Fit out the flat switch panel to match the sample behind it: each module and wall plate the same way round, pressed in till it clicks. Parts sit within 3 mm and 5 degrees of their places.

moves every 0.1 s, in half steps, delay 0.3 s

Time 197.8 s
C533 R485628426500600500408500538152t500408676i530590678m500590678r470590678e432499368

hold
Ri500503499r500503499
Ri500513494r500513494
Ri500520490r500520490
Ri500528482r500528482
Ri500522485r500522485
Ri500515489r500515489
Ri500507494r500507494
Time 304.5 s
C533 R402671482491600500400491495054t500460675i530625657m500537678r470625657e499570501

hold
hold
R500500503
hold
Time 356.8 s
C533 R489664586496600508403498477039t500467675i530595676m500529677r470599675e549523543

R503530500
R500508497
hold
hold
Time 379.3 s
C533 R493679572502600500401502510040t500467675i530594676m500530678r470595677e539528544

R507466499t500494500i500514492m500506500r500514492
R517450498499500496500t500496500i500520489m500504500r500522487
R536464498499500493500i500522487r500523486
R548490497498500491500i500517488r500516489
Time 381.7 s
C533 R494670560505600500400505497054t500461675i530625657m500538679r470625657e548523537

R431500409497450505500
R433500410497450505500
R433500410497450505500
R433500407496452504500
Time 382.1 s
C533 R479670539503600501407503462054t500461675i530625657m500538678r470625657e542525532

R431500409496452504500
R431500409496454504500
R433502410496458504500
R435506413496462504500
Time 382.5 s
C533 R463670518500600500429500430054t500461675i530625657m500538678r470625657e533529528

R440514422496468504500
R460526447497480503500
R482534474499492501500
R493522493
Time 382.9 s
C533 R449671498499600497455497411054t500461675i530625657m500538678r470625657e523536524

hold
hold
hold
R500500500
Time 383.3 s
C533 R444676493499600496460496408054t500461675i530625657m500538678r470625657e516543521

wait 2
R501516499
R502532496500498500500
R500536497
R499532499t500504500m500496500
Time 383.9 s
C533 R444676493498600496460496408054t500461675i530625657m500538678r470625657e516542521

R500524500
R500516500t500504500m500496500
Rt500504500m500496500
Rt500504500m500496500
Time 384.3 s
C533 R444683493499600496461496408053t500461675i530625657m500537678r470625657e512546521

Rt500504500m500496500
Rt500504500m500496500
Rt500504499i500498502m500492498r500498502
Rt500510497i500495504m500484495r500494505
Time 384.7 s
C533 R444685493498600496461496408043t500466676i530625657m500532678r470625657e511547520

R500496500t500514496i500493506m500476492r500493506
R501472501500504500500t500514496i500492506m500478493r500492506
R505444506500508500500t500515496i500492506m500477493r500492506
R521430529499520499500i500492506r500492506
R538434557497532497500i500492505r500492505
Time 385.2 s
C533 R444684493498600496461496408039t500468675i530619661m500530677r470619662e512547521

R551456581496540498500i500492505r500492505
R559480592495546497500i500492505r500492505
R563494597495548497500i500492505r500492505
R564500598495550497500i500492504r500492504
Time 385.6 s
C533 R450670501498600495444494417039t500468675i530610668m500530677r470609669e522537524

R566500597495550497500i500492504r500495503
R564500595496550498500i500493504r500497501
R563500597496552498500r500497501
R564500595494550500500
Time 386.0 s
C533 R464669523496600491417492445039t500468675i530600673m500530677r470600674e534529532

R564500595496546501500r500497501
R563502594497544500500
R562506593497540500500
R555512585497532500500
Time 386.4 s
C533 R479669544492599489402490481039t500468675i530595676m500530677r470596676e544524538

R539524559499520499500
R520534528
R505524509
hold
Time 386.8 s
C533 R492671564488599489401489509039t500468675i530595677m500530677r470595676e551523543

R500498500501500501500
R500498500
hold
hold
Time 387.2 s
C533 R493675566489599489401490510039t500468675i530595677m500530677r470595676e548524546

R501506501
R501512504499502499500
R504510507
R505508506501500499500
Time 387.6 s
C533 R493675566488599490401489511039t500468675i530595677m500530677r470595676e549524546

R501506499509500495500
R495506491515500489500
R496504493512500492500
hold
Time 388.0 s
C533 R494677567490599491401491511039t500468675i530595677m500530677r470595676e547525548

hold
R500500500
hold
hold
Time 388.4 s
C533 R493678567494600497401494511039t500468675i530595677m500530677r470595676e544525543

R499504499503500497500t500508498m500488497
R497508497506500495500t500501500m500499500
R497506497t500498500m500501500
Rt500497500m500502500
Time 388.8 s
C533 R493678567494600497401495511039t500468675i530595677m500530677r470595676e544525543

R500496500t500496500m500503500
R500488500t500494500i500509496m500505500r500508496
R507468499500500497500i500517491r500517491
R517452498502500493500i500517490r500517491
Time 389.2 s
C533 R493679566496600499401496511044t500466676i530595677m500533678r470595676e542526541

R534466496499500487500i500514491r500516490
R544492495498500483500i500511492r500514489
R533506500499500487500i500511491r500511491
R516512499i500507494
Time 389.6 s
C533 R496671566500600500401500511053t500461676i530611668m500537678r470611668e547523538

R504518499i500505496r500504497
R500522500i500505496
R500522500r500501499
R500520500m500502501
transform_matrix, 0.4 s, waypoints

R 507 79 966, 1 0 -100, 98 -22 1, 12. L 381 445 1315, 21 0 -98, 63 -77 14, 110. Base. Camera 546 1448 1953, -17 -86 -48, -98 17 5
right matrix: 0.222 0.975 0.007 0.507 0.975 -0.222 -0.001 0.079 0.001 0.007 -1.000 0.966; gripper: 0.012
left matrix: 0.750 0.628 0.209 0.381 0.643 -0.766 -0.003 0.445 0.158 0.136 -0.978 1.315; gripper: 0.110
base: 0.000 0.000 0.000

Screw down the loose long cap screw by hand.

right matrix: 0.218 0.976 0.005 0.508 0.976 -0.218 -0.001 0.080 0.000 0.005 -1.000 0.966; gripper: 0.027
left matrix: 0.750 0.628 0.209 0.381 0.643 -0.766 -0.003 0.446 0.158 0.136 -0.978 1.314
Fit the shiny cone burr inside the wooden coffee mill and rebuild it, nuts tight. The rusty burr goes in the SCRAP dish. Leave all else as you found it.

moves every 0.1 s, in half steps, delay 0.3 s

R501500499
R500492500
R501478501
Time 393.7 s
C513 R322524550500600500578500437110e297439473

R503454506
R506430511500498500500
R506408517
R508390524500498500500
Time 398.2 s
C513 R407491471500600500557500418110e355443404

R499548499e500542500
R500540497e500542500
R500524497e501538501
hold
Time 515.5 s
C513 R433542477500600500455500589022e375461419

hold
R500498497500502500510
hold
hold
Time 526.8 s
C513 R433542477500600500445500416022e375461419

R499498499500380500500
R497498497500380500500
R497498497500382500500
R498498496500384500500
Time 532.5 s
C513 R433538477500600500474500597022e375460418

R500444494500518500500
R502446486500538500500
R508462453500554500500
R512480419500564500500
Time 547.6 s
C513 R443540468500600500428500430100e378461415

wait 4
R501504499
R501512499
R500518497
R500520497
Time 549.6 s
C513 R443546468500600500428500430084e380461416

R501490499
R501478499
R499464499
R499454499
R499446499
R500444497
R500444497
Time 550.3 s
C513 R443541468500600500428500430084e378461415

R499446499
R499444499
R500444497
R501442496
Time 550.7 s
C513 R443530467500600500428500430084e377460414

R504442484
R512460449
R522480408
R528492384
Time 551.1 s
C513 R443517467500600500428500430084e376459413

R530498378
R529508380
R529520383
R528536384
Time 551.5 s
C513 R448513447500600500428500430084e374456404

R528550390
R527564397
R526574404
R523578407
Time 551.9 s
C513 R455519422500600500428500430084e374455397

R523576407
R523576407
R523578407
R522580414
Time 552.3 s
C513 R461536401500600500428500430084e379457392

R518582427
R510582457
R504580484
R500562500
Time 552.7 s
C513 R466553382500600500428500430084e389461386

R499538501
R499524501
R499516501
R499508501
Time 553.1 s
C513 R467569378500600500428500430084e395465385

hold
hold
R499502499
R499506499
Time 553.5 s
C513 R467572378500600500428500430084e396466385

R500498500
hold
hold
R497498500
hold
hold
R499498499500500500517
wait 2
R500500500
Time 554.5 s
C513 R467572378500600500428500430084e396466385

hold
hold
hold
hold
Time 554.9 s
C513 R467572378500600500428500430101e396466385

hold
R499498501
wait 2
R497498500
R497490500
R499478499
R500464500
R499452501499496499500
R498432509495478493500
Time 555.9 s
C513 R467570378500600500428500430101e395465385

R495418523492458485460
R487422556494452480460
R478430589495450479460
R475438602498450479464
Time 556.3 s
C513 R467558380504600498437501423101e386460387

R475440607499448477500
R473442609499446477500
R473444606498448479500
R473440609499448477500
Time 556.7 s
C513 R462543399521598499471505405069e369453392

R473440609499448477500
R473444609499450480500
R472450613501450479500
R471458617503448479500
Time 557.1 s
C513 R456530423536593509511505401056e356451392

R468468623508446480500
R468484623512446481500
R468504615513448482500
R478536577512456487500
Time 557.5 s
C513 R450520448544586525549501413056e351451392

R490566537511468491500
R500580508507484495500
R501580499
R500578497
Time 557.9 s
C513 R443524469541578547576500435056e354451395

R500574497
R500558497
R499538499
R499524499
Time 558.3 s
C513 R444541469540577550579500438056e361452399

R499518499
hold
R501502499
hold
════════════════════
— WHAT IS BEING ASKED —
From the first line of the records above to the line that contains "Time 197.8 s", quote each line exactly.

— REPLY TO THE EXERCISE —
Fit out the flat switch panel to match the sample behind it: each module and wall plate the same way round, pressed in till it clicks. Parts sit within 3 mm and 5 degrees of their places.

moves every 0.1 s, in half steps, delay 0.3 s

Time 197.8 s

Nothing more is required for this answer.